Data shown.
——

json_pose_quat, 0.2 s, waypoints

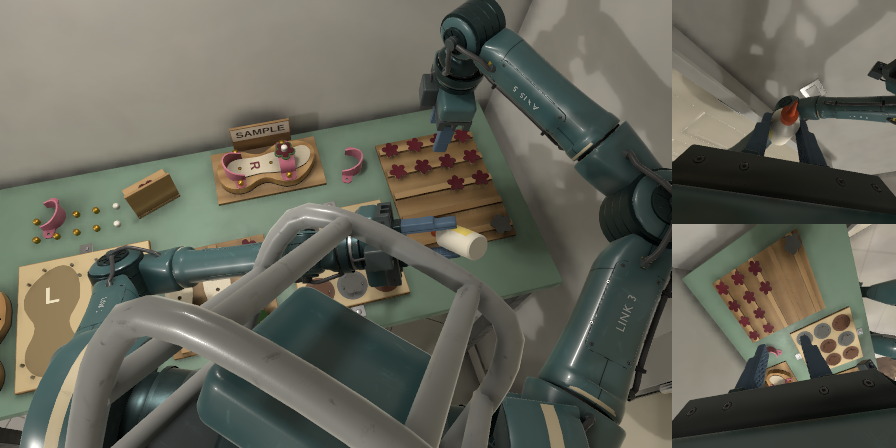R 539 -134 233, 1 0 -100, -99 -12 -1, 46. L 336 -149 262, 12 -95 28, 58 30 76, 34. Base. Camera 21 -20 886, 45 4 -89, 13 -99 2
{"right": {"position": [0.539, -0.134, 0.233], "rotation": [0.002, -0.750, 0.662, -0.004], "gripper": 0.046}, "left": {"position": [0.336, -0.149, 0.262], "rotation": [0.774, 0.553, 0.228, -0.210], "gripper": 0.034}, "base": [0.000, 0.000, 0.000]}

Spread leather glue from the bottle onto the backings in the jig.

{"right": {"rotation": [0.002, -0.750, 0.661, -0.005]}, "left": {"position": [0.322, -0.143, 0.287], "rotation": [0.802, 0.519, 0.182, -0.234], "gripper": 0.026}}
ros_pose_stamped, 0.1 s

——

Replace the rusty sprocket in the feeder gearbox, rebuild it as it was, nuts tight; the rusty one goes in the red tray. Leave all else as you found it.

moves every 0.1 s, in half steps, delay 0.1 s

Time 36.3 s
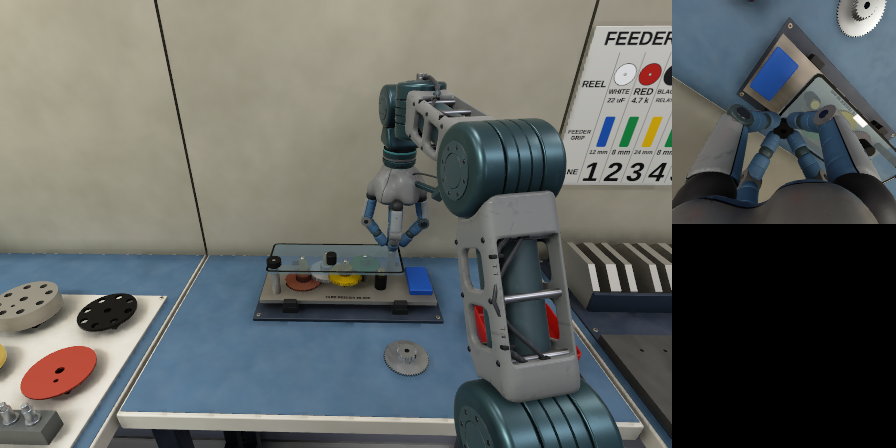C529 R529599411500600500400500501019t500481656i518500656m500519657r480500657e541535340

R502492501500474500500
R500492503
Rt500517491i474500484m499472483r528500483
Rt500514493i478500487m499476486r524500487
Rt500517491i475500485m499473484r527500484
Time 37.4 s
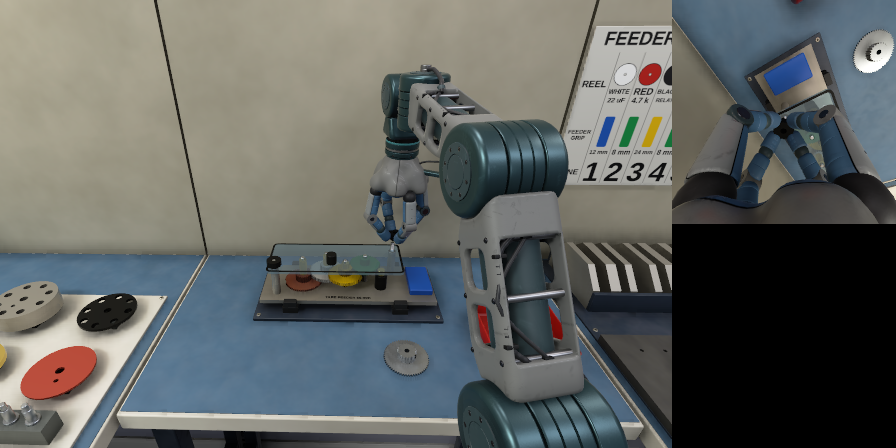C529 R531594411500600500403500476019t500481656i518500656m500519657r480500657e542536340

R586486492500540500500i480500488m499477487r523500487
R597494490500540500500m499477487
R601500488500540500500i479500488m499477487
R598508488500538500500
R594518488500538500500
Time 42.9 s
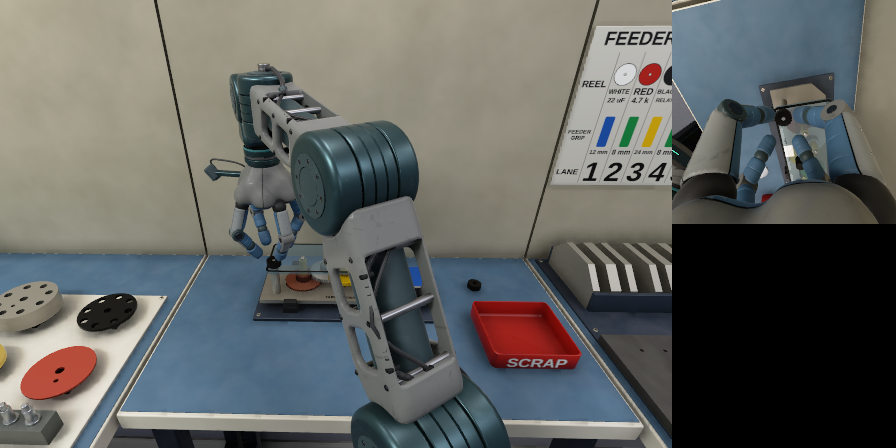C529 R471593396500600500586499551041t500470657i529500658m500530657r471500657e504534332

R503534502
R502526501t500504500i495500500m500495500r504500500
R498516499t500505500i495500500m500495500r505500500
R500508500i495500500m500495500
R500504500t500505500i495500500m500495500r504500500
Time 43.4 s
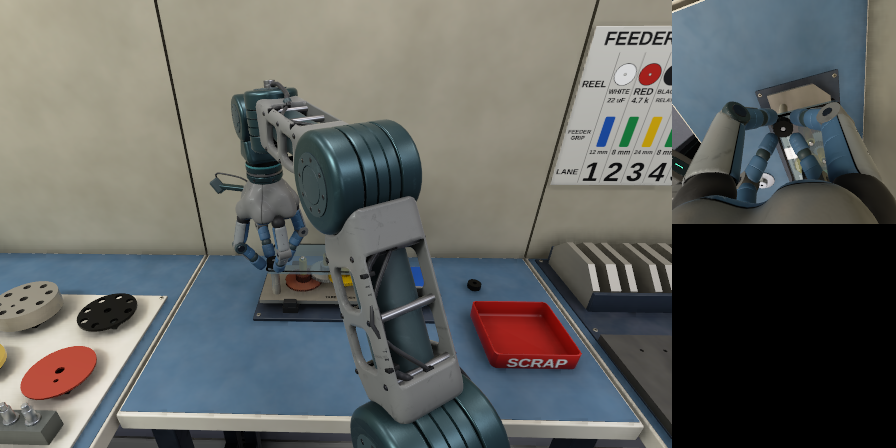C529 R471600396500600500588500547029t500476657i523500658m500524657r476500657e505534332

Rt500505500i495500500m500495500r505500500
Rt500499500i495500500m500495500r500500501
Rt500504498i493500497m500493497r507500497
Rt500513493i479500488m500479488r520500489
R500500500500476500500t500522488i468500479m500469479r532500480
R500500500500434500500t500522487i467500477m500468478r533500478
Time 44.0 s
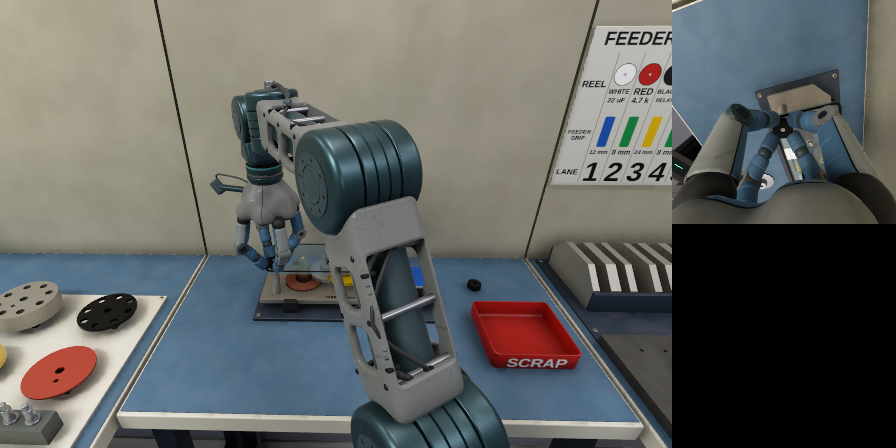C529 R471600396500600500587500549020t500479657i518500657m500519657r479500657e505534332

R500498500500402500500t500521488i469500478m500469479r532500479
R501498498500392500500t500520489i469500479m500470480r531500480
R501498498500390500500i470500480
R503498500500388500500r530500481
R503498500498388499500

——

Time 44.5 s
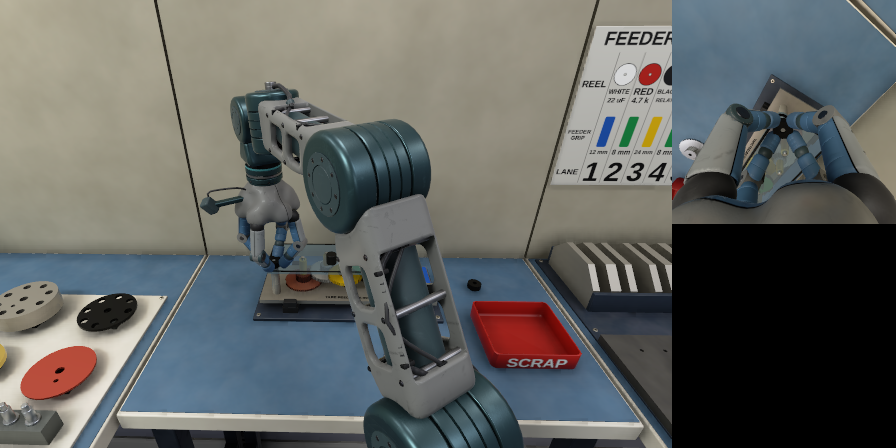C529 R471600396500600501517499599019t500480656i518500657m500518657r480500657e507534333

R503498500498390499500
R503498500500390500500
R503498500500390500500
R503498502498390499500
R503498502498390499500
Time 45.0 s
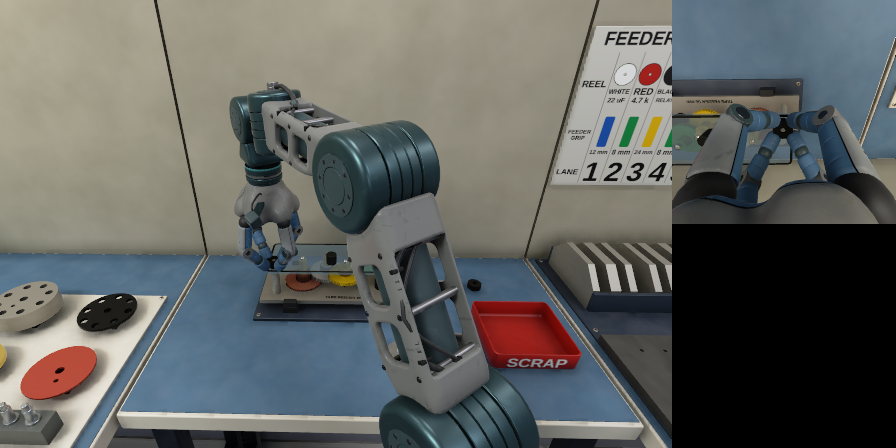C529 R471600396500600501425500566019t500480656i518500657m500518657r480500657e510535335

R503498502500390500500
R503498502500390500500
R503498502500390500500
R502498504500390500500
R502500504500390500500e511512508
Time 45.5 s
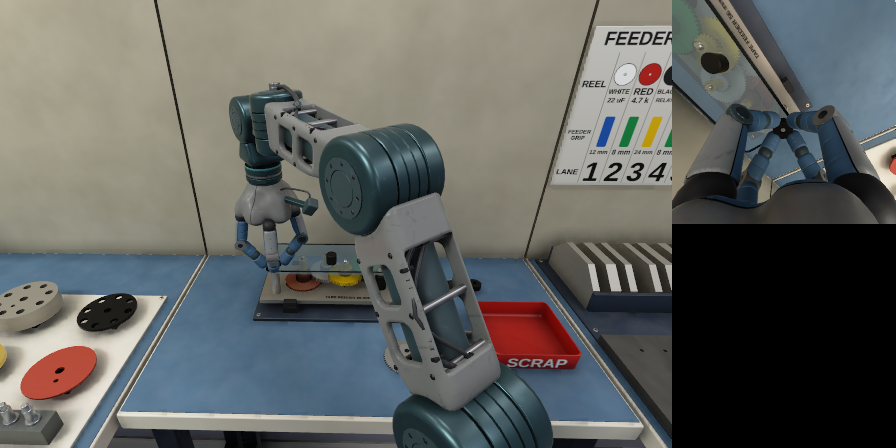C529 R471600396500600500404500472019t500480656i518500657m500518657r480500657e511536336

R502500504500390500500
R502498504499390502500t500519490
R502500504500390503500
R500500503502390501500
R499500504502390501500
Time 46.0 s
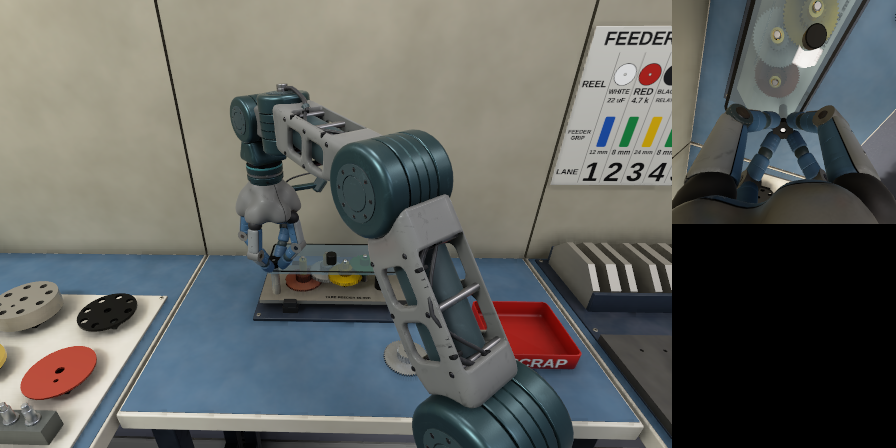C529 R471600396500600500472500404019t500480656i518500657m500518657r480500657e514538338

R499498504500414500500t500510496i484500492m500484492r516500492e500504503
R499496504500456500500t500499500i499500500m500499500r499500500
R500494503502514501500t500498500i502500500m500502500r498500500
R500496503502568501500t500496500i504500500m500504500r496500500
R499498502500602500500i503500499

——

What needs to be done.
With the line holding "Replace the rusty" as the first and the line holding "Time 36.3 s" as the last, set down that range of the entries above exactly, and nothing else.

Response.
Replace the rusty sprocket in the feeder gearbox, rebuild it as it was, nuts tight; the rusty one goes in the red tray. Leave all else as you found it.

moves every 0.1 s, in half steps, delay 0.1 s

Time 36.3 s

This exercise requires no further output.